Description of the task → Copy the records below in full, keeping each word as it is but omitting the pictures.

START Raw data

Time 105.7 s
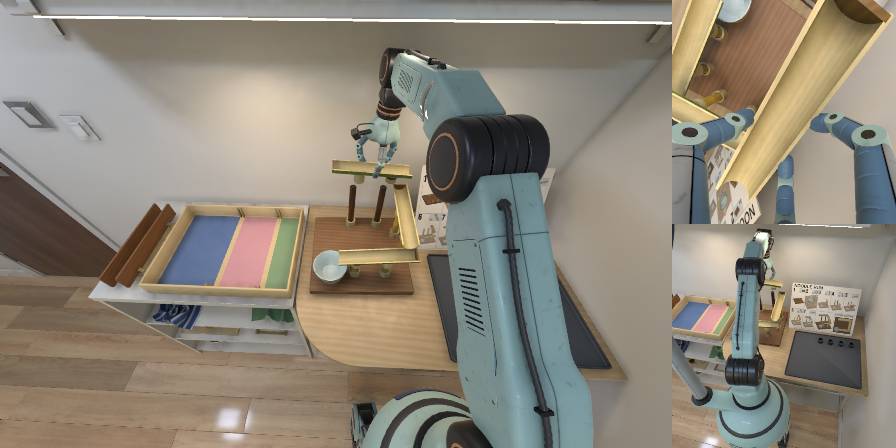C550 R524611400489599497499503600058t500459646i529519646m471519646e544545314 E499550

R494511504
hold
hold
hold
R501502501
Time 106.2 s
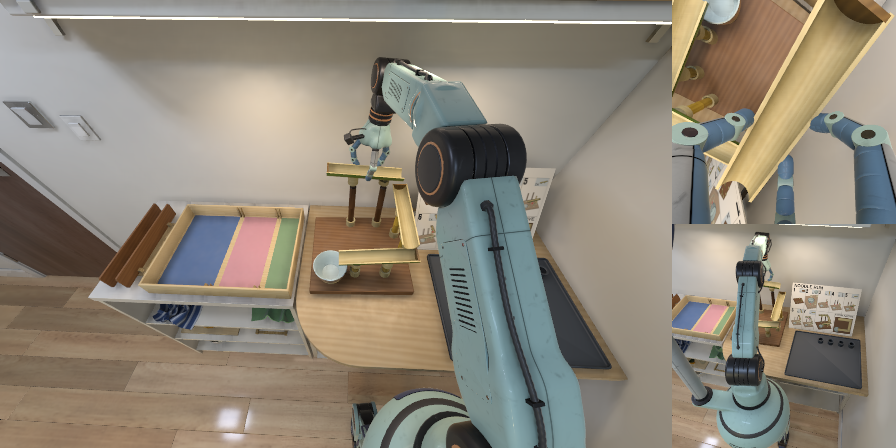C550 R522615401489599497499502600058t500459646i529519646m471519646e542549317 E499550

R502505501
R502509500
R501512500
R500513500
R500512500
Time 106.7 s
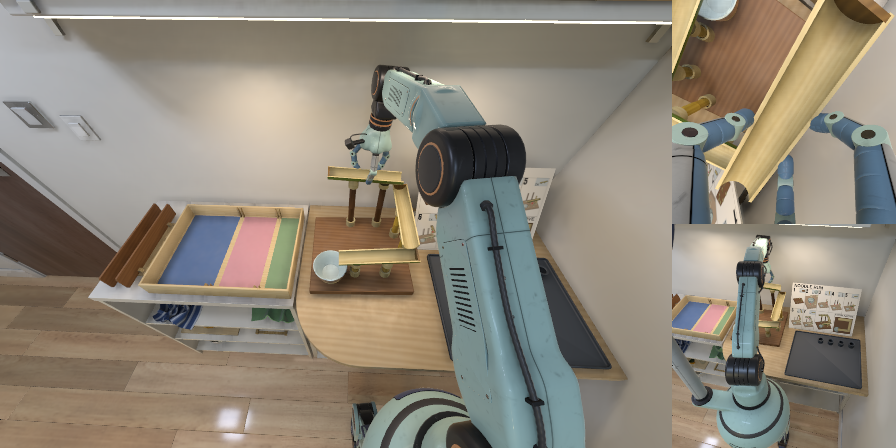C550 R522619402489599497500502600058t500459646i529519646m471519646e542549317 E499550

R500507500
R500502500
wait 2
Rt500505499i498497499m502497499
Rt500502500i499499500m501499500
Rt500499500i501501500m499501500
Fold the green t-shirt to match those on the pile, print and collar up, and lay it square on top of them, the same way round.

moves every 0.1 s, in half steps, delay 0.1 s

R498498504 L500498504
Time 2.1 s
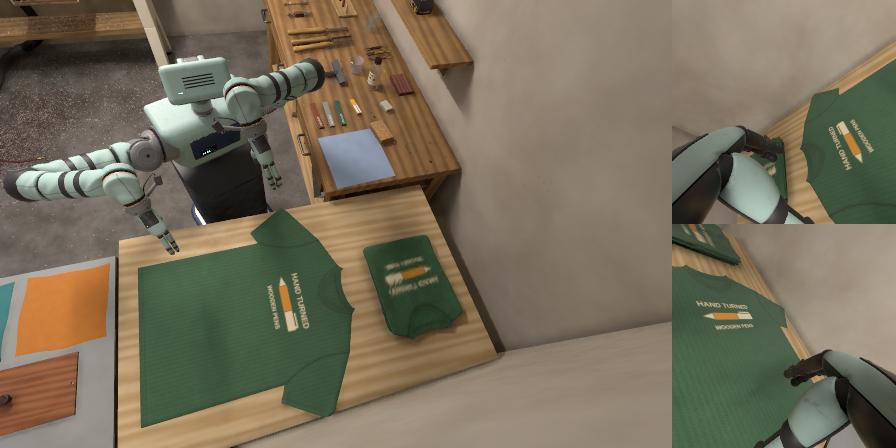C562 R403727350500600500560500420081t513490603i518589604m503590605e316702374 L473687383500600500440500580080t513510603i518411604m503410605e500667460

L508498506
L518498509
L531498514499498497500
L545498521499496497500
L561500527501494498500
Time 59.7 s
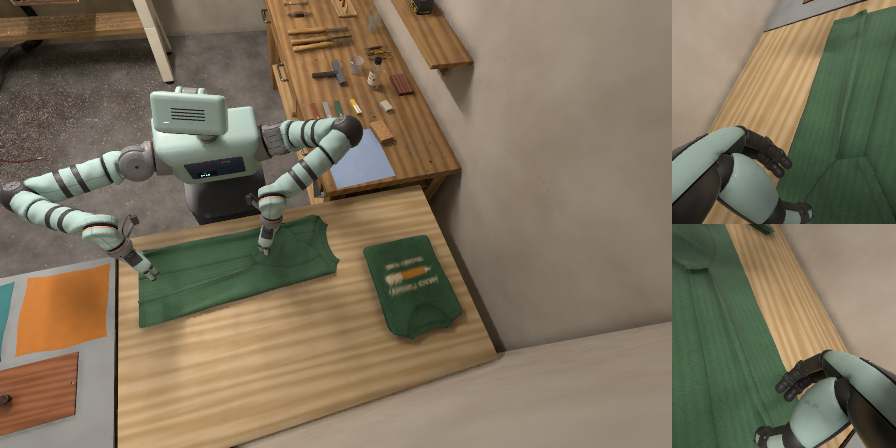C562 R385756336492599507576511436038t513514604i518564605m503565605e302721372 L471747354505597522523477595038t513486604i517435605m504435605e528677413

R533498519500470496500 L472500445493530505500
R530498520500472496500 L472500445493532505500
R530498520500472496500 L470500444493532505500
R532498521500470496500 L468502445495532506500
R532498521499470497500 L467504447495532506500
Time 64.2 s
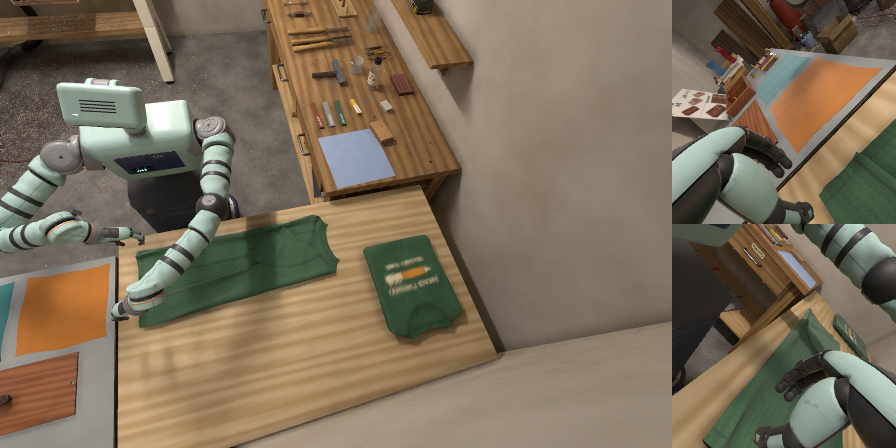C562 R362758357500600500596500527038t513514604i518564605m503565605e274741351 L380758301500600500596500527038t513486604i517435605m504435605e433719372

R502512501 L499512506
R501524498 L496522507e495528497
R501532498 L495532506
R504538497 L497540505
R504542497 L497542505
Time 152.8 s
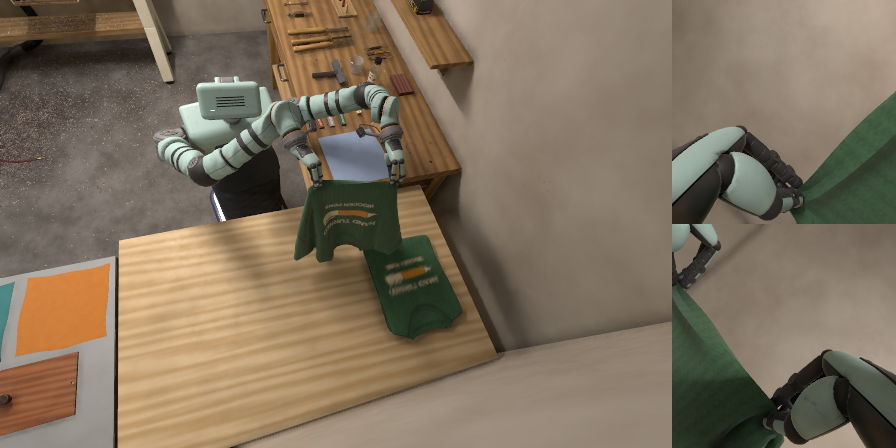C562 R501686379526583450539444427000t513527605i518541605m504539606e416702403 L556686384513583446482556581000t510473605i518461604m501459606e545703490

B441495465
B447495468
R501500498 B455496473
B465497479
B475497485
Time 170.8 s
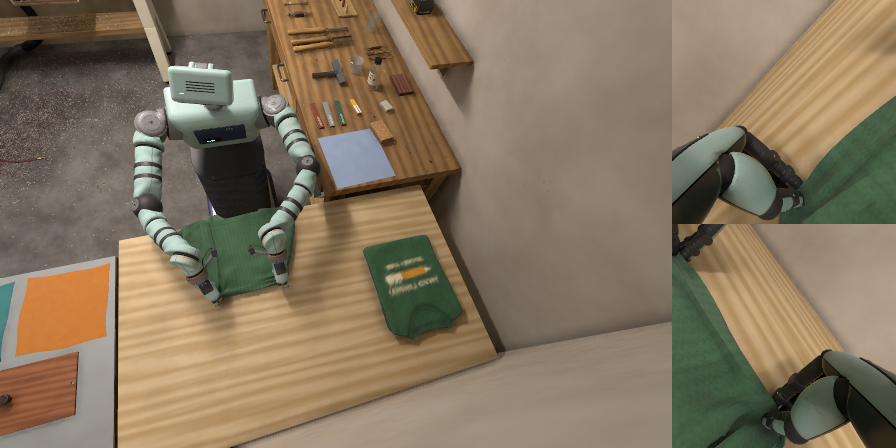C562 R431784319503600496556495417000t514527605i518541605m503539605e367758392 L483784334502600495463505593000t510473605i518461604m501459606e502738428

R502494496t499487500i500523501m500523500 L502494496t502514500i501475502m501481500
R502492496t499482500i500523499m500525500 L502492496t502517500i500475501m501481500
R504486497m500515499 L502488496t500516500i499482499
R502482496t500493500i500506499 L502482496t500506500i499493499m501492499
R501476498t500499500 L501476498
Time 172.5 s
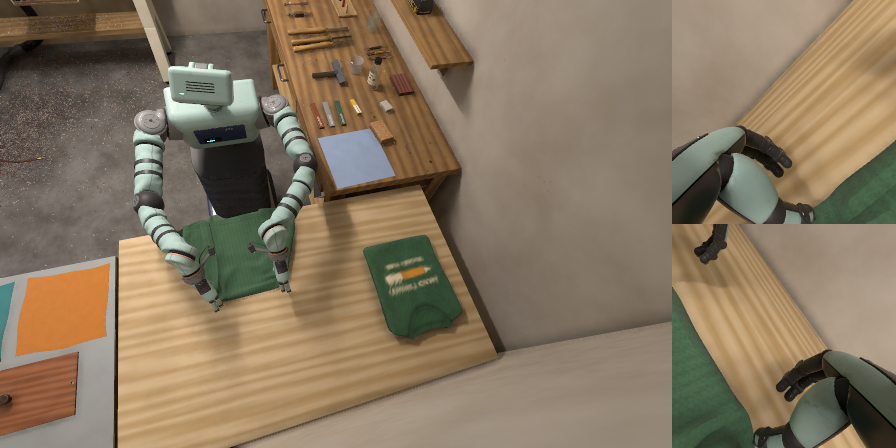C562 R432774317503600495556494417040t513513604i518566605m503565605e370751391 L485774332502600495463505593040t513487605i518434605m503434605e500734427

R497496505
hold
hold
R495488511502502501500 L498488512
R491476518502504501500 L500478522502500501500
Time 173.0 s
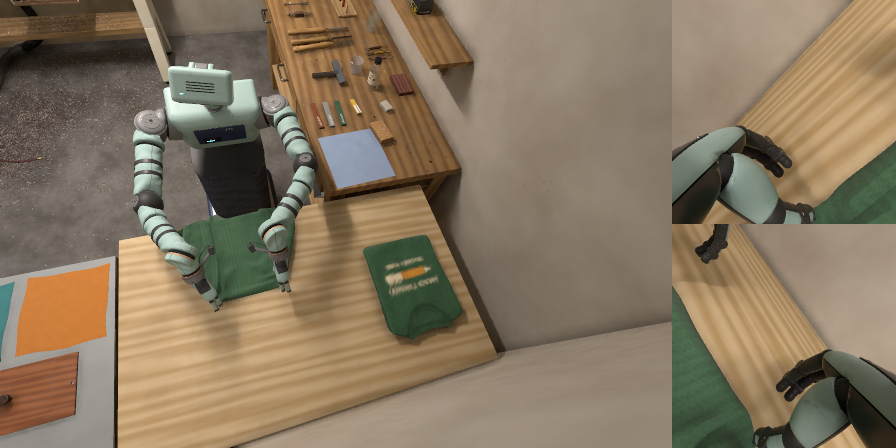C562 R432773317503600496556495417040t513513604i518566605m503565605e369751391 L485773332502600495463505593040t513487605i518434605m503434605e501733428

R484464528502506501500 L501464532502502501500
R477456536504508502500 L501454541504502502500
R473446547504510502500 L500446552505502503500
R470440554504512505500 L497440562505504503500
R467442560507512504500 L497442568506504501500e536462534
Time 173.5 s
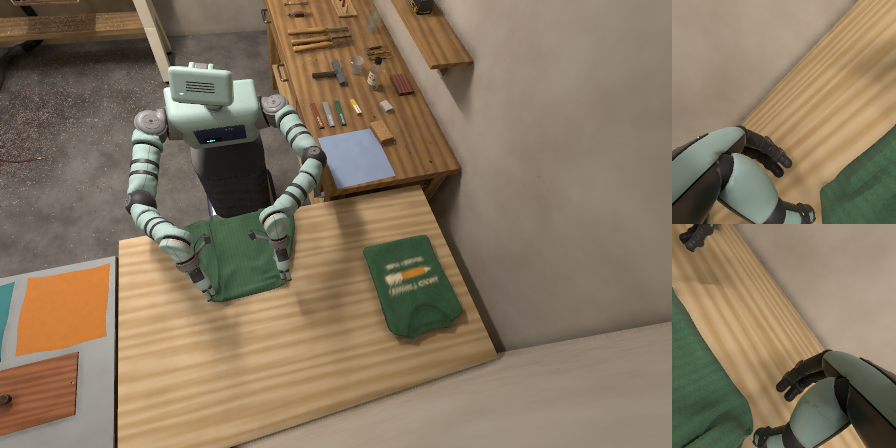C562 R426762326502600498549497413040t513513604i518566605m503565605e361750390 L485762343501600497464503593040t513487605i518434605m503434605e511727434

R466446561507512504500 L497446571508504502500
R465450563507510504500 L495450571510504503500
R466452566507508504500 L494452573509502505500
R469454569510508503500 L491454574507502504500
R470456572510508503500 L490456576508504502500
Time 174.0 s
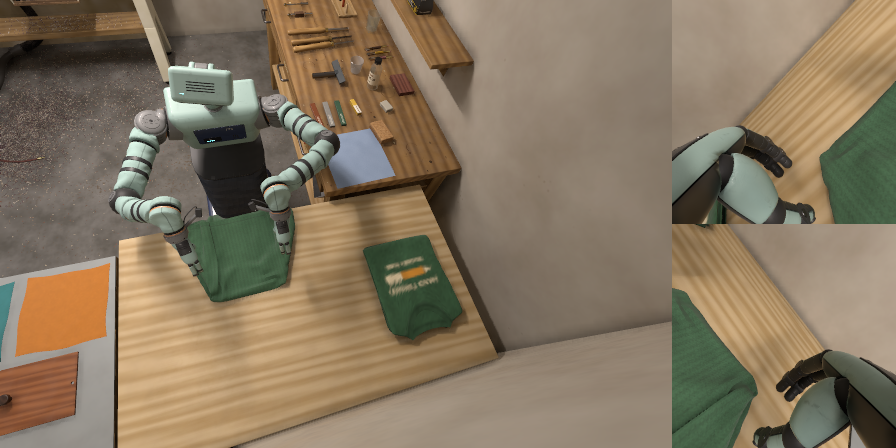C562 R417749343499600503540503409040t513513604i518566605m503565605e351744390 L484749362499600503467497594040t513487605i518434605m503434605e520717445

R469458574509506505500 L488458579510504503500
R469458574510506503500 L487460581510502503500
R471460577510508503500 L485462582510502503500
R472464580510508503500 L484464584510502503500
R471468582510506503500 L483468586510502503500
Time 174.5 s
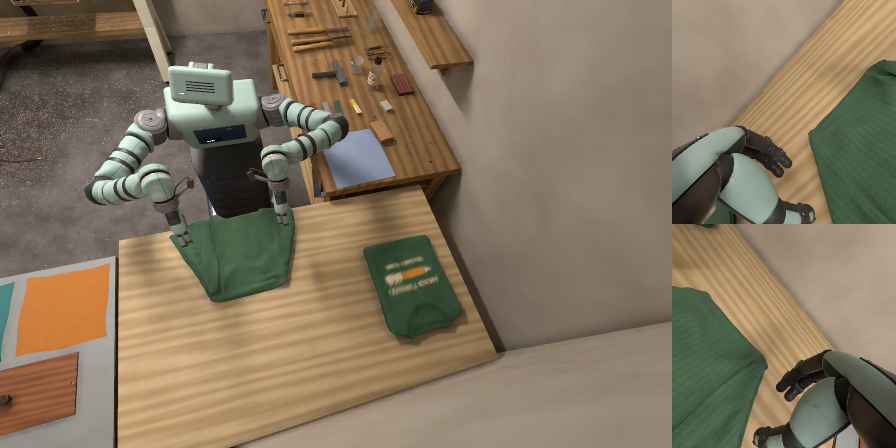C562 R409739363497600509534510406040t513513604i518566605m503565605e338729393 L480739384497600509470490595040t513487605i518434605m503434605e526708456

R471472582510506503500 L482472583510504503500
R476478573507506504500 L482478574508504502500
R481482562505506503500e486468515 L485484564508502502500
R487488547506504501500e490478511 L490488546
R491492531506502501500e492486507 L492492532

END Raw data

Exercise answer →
Time 105.7 s
C550 R524611400489599497499503600058t500459646i529519646m471519646e544545314 E499550

R494511504
hold
hold
hold
R501502501
Time 106.2 s
C550 R522615401489599497499502600058t500459646i529519646m471519646e542549317 E499550

R502505501
R502509500
R501512500
R500513500
R500512500
Time 106.7 s
C550 R522619402489599497500502600058t500459646i529519646m471519646e542549317 E499550

R500507500
R500502500
wait 2
Rt500505499i498497499m502497499
Rt500502500i499499500m501499500
Rt500499500i501501500m499501500
Fold the green t-shirt to match those on the pile, print and collar up, and lay it square on top of them, the same way round.

moves every 0.1 s, in half steps, delay 0.1 s

R498498504 L500498504
Time 2.1 s
C562 R403727350500600500560500420081t513490603i518589604m503590605e316702374 L473687383500600500440500580080t513510603i518411604m503410605e500667460

L508498506
L518498509
L531498514499498497500
L545498521499496497500
L561500527501494498500
Time 59.7 s
C562 R385756336492599507576511436038t513514604i518564605m503565605e302721372 L471747354505597522523477595038t513486604i517435605m504435605e528677413

R533498519500470496500 L472500445493530505500
R530498520500472496500 L472500445493532505500
R530498520500472496500 L470500444493532505500
R532498521500470496500 L468502445495532506500
R532498521499470497500 L467504447495532506500
Time 64.2 s
C562 R362758357500600500596500527038t513514604i518564605m503565605e274741351 L380758301500600500596500527038t513486604i517435605m504435605e433719372

R502512501 L499512506
R501524498 L496522507e495528497
R501532498 L495532506
R504538497 L497540505
R504542497 L497542505
Time 152.8 s
C562 R501686379526583450539444427000t513527605i518541605m504539606e416702403 L556686384513583446482556581000t510473605i518461604m501459606e545703490

B441495465
B447495468
R501500498 B455496473
B465497479
B475497485
Time 170.8 s
C562 R431784319503600496556495417000t514527605i518541605m503539605e367758392 L483784334502600495463505593000t510473605i518461604m501459606e502738428

R502494496t499487500i500523501m500523500 L502494496t502514500i501475502m501481500
R502492496t499482500i500523499m500525500 L502492496t502517500i500475501m501481500
R504486497m500515499 L502488496t500516500i499482499
R502482496t500493500i500506499 L502482496t500506500i499493499m501492499
R501476498t500499500 L501476498
Time 172.5 s
C562 R432774317503600495556494417040t513513604i518566605m503565605e370751391 L485774332502600495463505593040t513487605i518434605m503434605e500734427

R497496505
hold
hold
R495488511502502501500 L498488512
R491476518502504501500 L500478522502500501500
Time 173.0 s
C562 R432773317503600496556495417040t513513604i518566605m503565605e369751391 L485773332502600495463505593040t513487605i518434605m503434605e501733428

R484464528502506501500 L501464532502502501500
R477456536504508502500 L501454541504502502500
R473446547504510502500 L500446552505502503500
R470440554504512505500 L497440562505504503500
R467442560507512504500 L497442568506504501500e536462534
Time 173.5 s
C562 R426762326502600498549497413040t513513604i518566605m503565605e361750390 L485762343501600497464503593040t513487605i518434605m503434605e511727434

R466446561507512504500 L497446571508504502500
R465450563507510504500 L495450571510504503500
R466452566507508504500 L494452573509502505500
R469454569510508503500 L491454574507502504500
R470456572510508503500 L490456576508504502500
Time 174.0 s
C562 R417749343499600503540503409040t513513604i518566605m503565605e351744390 L484749362499600503467497594040t513487605i518434605m503434605e520717445

R469458574509506505500 L488458579510504503500
R469458574510506503500 L487460581510502503500
R471460577510508503500 L485462582510502503500
R472464580510508503500 L484464584510502503500
R471468582510506503500 L483468586510502503500
Time 174.5 s
C562 R409739363497600509534510406040t513513604i518566605m503565605e338729393 L480739384497600509470490595040t513487605i518434605m503434605e526708456

R471472582510506503500 L482472583510504503500
R476478573507506504500 L482478574508504502500
R481482562505506503500e486468515 L485484564508502502500
R487488547506504501500e490478511 L490488546
R491492531506502501500e492486507 L492492532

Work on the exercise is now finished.